According to results from the Independent Consultants Cooperative (ICC) universe, the median master trust lost 9.1% in the third quarter, resulting in a year-to-date loss of 12.9%.
The ICC noted that diversification spared the portfolios from potentially larger losses in the US equity markets, where the median US equity portfolio lost 17.2% and the median international equity portfolio lost 19.7%. On the other hand, the median US bond portfolio gained 3.5%, and rose 7.1% on a year-to-date basis.
Market shifts also trimmed the median master trust’s total equity exposure to 51.9% of total assets at quarter end, down from a recent high of 61.1% in September of 2000. During that same period, the median equity portfolio lost 36.7% cumulatively while the total plan equity exposure fell by only 15.1%.
Several factors impacted the net equity exposure of plan sponsors in the ICC universe including market losses, asset allocation policy revisions, and rebalancing decisions, according to the report.

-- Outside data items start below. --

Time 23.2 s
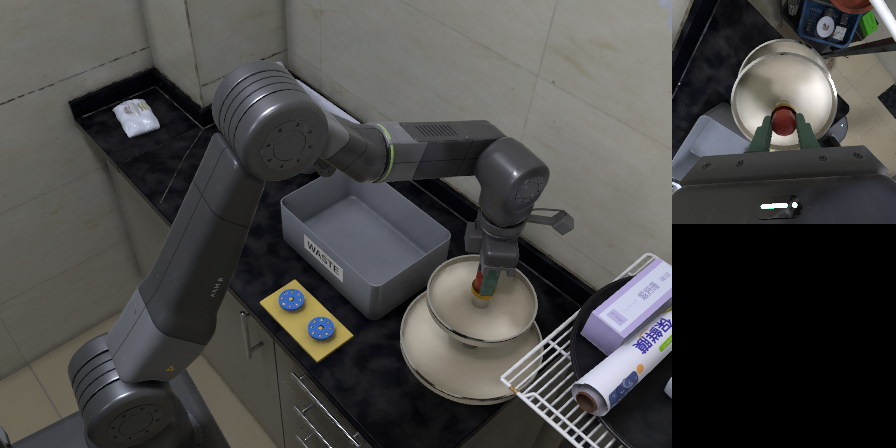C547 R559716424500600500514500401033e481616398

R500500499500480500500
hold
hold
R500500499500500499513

The range for style return medians narrowed to a 4.3 percentage point high-low spread during the quarter from a striking 13.8 percentage point spread in the second quarter. Large cap growth was the quarter’s best performing style, but lost 15.4%. In contrast, the third quarter’s worst performer, small cap growth, lost 19.7%. Mid Cap Value lost just 17.2%, while Mid Cap Growth fell 18.0%.

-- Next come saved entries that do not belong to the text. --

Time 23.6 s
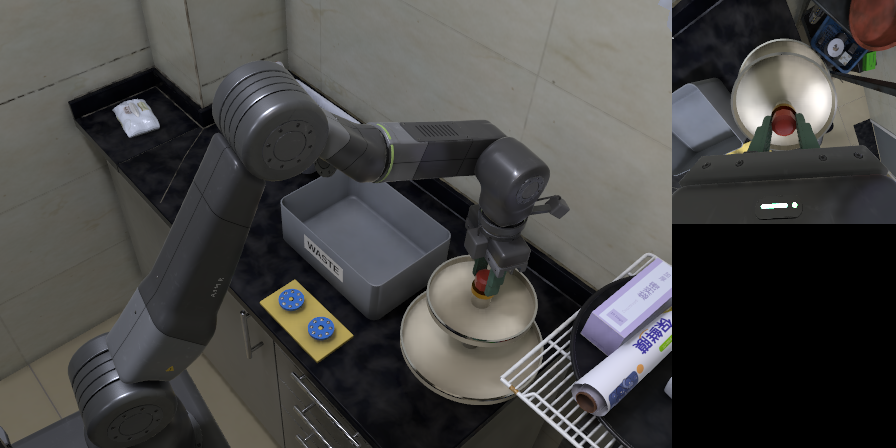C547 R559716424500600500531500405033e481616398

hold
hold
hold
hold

These observations are based on the Independent Consultants Cooperative database of actual accounts, which includes over 13,800 portfolios, in all asset classes, with an aggregate market value greater than $660 billion, representing the holdings of some 1,300 plan sponsors.
Sixteen consulting firms belong to the ICC. Deutsche Bank includes its trust and custody portfolios in the ICC Universe and administers the interactive web-based service.